I am so worried how my youngest will cope when she has to go, even though we're already having meetings with the SENCO etc about it. 😔 It seems to try to crush kids into conformity and destroy any creativity they may have. Even with my older child, when he was hugely distressed, there was little interest in making any changes because he is capable academically and not disruptive to them, so in their opinion no issue. No regard for his welfare whatsoever.

I wish I didn't have to send them.

OP posts:
camelCase · 19/04/2023 14:45

Thank you @SapatSea @Nepmarthiturn DH made it back, so I'm upstairs just waiting for the time to pass and left strict instructions with DD not to disturb me even if the house is on fire lol.
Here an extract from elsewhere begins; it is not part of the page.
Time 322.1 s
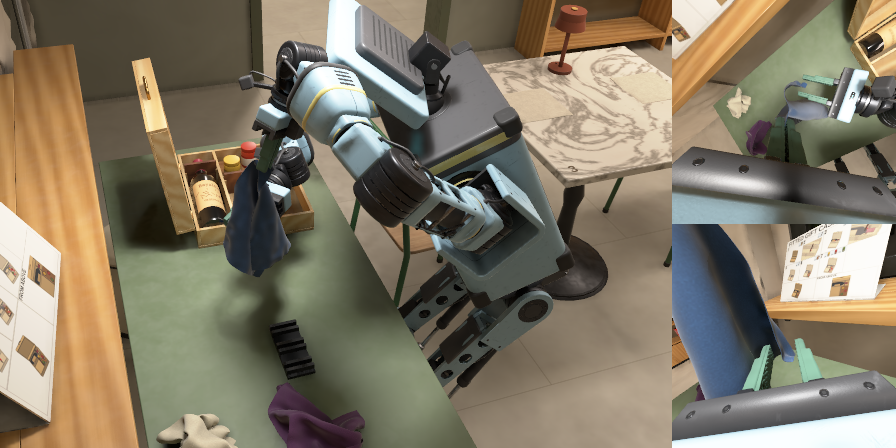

School is just awful, I'm so thankful that DD is no longer at mainstream, the last few years of mainstream secondary and in particular the first few months of college were the worst! She's currently in alternative provision that is specifically for kids with SEMH and the difference in her is amazing. She left secondary barely scraping passes and after half a term at college was suicidal now she's super happy and in her last psychology mock got a 9 (she's having to do GCSE's as the AP don't offer level 3 education). All the educational side of things is online and she only goes in face to face for a few hours twice a week to work on life skills/social skills, I wish more schools could follow their setup.